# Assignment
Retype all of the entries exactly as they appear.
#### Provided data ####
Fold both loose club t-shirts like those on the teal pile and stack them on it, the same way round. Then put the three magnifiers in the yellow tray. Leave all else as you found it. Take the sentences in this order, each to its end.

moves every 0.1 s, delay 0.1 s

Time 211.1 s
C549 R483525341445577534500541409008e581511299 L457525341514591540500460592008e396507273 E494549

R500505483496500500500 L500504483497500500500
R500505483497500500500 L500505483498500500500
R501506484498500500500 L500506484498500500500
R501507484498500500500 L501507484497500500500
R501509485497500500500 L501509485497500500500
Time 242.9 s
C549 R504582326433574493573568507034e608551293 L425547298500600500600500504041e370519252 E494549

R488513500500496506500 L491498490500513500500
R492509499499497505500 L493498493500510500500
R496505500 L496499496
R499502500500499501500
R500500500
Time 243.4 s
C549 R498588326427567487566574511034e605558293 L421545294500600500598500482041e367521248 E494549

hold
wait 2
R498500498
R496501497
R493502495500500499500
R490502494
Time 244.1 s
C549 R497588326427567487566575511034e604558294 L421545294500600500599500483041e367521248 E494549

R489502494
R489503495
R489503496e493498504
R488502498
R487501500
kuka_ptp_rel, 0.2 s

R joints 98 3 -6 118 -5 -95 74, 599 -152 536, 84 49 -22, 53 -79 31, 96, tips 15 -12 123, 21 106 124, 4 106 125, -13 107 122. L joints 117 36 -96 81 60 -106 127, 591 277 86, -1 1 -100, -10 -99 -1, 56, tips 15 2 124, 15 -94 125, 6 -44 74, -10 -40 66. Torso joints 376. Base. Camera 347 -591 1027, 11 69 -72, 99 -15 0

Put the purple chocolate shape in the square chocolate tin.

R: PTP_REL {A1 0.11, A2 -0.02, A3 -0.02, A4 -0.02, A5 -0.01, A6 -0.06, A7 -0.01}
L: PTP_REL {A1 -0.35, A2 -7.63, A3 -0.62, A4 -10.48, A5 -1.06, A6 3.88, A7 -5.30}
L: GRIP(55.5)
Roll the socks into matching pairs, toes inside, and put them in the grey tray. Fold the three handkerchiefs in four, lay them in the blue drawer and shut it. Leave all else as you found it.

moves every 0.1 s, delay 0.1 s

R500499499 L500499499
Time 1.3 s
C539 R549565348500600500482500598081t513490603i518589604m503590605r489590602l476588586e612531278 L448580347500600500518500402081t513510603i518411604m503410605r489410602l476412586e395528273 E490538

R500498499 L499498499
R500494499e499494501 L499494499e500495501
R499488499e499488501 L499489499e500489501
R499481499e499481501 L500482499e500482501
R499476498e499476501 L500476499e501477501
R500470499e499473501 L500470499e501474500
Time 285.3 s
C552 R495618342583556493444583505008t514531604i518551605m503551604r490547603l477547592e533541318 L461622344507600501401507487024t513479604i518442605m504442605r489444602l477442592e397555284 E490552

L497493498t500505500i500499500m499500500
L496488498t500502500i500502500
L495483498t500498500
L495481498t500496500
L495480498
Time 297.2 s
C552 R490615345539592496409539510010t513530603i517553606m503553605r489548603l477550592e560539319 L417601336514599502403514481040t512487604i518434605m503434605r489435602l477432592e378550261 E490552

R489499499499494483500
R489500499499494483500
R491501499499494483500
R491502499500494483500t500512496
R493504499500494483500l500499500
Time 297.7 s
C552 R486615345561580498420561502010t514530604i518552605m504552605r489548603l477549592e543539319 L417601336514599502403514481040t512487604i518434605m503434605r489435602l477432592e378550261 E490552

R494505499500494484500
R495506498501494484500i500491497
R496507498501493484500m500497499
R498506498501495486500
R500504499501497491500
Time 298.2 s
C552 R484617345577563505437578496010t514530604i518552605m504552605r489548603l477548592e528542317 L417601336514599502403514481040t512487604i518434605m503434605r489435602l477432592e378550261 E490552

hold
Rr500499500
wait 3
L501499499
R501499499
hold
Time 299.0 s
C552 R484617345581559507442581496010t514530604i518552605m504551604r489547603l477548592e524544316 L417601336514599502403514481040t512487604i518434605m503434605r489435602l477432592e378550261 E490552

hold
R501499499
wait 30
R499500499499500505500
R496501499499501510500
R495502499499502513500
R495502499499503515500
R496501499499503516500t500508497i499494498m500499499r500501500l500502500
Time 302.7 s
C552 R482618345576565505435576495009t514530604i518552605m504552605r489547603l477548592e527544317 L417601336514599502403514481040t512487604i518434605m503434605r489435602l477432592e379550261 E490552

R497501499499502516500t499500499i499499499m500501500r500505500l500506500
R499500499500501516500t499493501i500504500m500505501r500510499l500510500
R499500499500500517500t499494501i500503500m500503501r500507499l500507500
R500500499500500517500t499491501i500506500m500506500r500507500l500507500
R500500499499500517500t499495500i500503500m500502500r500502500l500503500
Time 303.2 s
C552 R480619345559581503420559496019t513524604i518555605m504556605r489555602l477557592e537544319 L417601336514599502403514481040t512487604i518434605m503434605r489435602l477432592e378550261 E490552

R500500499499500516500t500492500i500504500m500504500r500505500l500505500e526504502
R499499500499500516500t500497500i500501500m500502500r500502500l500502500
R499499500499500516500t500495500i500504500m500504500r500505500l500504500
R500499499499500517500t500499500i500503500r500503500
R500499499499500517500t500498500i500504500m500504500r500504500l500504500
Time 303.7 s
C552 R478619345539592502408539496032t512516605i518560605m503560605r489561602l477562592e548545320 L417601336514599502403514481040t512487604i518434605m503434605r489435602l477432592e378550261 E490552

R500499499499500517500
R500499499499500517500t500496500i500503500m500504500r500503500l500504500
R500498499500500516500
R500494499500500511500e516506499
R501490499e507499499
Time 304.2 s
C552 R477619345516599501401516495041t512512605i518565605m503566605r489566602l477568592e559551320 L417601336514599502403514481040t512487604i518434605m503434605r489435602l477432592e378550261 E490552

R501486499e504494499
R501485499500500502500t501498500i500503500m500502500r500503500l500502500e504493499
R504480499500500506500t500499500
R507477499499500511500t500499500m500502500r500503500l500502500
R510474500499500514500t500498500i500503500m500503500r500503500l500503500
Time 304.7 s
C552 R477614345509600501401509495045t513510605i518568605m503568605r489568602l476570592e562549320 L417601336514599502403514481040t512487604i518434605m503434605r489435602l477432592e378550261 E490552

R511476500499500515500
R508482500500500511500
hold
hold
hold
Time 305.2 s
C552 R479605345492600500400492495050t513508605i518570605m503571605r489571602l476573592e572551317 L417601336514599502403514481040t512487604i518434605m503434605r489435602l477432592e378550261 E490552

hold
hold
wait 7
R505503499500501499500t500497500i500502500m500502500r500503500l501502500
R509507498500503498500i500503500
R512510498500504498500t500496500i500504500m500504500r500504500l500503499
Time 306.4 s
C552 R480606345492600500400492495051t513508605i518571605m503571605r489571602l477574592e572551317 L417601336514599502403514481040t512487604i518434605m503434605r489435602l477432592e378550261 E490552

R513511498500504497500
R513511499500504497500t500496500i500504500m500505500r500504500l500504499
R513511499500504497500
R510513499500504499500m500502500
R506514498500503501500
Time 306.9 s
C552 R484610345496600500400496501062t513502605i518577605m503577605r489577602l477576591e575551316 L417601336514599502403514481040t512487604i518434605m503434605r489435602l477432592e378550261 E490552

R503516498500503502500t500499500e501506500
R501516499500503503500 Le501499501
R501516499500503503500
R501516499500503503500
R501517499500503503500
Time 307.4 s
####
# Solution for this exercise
Fold both loose club t-shirts like those on the teal pile and stack them on it, the same way round. Then put the three magnifiers in the yellow tray. Leave all else as you found it. Take the sentences in this order, each to its end.

moves every 0.1 s, delay 0.1 s

Time 211.1 s
C549 R483525341445577534500541409008e581511299 L457525341514591540500460592008e396507273 E494549

R500505483496500500500 L500504483497500500500
R500505483497500500500 L500505483498500500500
R501506484498500500500 L500506484498500500500
R501507484498500500500 L501507484497500500500
R501509485497500500500 L501509485497500500500
Time 242.9 s
C549 R504582326433574493573568507034e608551293 L425547298500600500600500504041e370519252 E494549

R488513500500496506500 L491498490500513500500
R492509499499497505500 L493498493500510500500
R496505500 L496499496
R499502500500499501500
R500500500
Time 243.4 s
C549 R498588326427567487566574511034e605558293 L421545294500600500598500482041e367521248 E494549

hold
wait 2
R498500498
R496501497
R493502495500500499500
R490502494
Time 244.1 s
C549 R497588326427567487566575511034e604558294 L421545294500600500599500483041e367521248 E494549

R489502494
R489503495
R489503496e493498504
R488502498
R487501500
kuka_ptp_rel, 0.2 s

R joints 98 3 -6 118 -5 -95 74, 599 -152 536, 84 49 -22, 53 -79 31, 96, tips 15 -12 123, 21 106 124, 4 106 125, -13 107 122. L joints 117 36 -96 81 60 -106 127, 591 277 86, -1 1 -100, -10 -99 -1, 56, tips 15 2 124, 15 -94 125, 6 -44 74, -10 -40 66. Torso joints 376. Base. Camera 347 -591 1027, 11 69 -72, 99 -15 0

Put the purple chocolate shape in the square chocolate tin.

R: PTP_REL {A1 0.11, A2 -0.02, A3 -0.02, A4 -0.02, A5 -0.01, A6 -0.06, A7 -0.01}
L: PTP_REL {A1 -0.35, A2 -7.63, A3 -0.62, A4 -10.48, A5 -1.06, A6 3.88, A7 -5.30}
L: GRIP(55.5)
Roll the socks into matching pairs, toes inside, and put them in the grey tray. Fold the three handkerchiefs in four, lay them in the blue drawer and shut it. Leave all else as you found it.

moves every 0.1 s, delay 0.1 s

R500499499 L500499499
Time 1.3 s
C539 R549565348500600500482500598081t513490603i518589604m503590605r489590602l476588586e612531278 L448580347500600500518500402081t513510603i518411604m503410605r489410602l476412586e395528273 E490538

R500498499 L499498499
R500494499e499494501 L499494499e500495501
R499488499e499488501 L499489499e500489501
R499481499e499481501 L500482499e500482501
R499476498e499476501 L500476499e501477501
R500470499e499473501 L500470499e501474500
Time 285.3 s
C552 R495618342583556493444583505008t514531604i518551605m503551604r490547603l477547592e533541318 L461622344507600501401507487024t513479604i518442605m504442605r489444602l477442592e397555284 E490552

L497493498t500505500i500499500m499500500
L496488498t500502500i500502500
L495483498t500498500
L495481498t500496500
L495480498
Time 297.2 s
C552 R490615345539592496409539510010t513530603i517553606m503553605r489548603l477550592e560539319 L417601336514599502403514481040t512487604i518434605m503434605r489435602l477432592e378550261 E490552

R489499499499494483500
R489500499499494483500
R491501499499494483500
R491502499500494483500t500512496
R493504499500494483500l500499500
Time 297.7 s
C552 R486615345561580498420561502010t514530604i518552605m504552605r489548603l477549592e543539319 L417601336514599502403514481040t512487604i518434605m503434605r489435602l477432592e378550261 E490552

R494505499500494484500
R495506498501494484500i500491497
R496507498501493484500m500497499
R498506498501495486500
R500504499501497491500
Time 298.2 s
C552 R484617345577563505437578496010t514530604i518552605m504552605r489548603l477548592e528542317 L417601336514599502403514481040t512487604i518434605m503434605r489435602l477432592e378550261 E490552

hold
Rr500499500
wait 3
L501499499
R501499499
hold
Time 299.0 s
C552 R484617345581559507442581496010t514530604i518552605m504551604r489547603l477548592e524544316 L417601336514599502403514481040t512487604i518434605m503434605r489435602l477432592e378550261 E490552

hold
R501499499
wait 30
R499500499499500505500
R496501499499501510500
R495502499499502513500
R495502499499503515500
R496501499499503516500t500508497i499494498m500499499r500501500l500502500
Time 302.7 s
C552 R482618345576565505435576495009t514530604i518552605m504552605r489547603l477548592e527544317 L417601336514599502403514481040t512487604i518434605m503434605r489435602l477432592e379550261 E490552

R497501499499502516500t499500499i499499499m500501500r500505500l500506500
R499500499500501516500t499493501i500504500m500505501r500510499l500510500
R499500499500500517500t499494501i500503500m500503501r500507499l500507500
R500500499500500517500t499491501i500506500m500506500r500507500l500507500
R500500499499500517500t499495500i500503500m500502500r500502500l500503500
Time 303.2 s
C552 R480619345559581503420559496019t513524604i518555605m504556605r489555602l477557592e537544319 L417601336514599502403514481040t512487604i518434605m503434605r489435602l477432592e378550261 E490552

R500500499499500516500t500492500i500504500m500504500r500505500l500505500e526504502
R499499500499500516500t500497500i500501500m500502500r500502500l500502500
R499499500499500516500t500495500i500504500m500504500r500505500l500504500
R500499499499500517500t500499500i500503500r500503500
R500499499499500517500t500498500i500504500m500504500r500504500l500504500
Time 303.7 s
C552 R478619345539592502408539496032t512516605i518560605m503560605r489561602l477562592e548545320 L417601336514599502403514481040t512487604i518434605m503434605r489435602l477432592e378550261 E490552

R500499499499500517500
R500499499499500517500t500496500i500503500m500504500r500503500l500504500
R500498499500500516500
R500494499500500511500e516506499
R501490499e507499499
Time 304.2 s
C552 R477619345516599501401516495041t512512605i518565605m503566605r489566602l477568592e559551320 L417601336514599502403514481040t512487604i518434605m503434605r489435602l477432592e378550261 E490552

R501486499e504494499
R501485499500500502500t501498500i500503500m500502500r500503500l500502500e504493499
R504480499500500506500t500499500
R507477499499500511500t500499500m500502500r500503500l500502500
R510474500499500514500t500498500i500503500m500503500r500503500l500503500
Time 304.7 s
C552 R477614345509600501401509495045t513510605i518568605m503568605r489568602l476570592e562549320 L417601336514599502403514481040t512487604i518434605m503434605r489435602l477432592e378550261 E490552

R511476500499500515500
R508482500500500511500
hold
hold
hold
Time 305.2 s
C552 R479605345492600500400492495050t513508605i518570605m503571605r489571602l476573592e572551317 L417601336514599502403514481040t512487604i518434605m503434605r489435602l477432592e378550261 E490552

hold
hold
wait 7
R505503499500501499500t500497500i500502500m500502500r500503500l501502500
R509507498500503498500i500503500
R512510498500504498500t500496500i500504500m500504500r500504500l500503499
Time 306.4 s
C552 R480606345492600500400492495051t513508605i518571605m503571605r489571602l477574592e572551317 L417601336514599502403514481040t512487604i518434605m503434605r489435602l477432592e378550261 E490552

R513511498500504497500
R513511499500504497500t500496500i500504500m500505500r500504500l500504499
R513511499500504497500
R510513499500504499500m500502500
R506514498500503501500
Time 306.9 s
C552 R484610345496600500400496501062t513502605i518577605m503577605r489577602l477576591e575551316 L417601336514599502403514481040t512487604i518434605m503434605r489435602l477432592e378550261 E490552

R503516498500503502500t500499500e501506500
R501516499500503503500 Le501499501
R501516499500503503500
R501516499500503503500
R501517499500503503500
Time 307.4 s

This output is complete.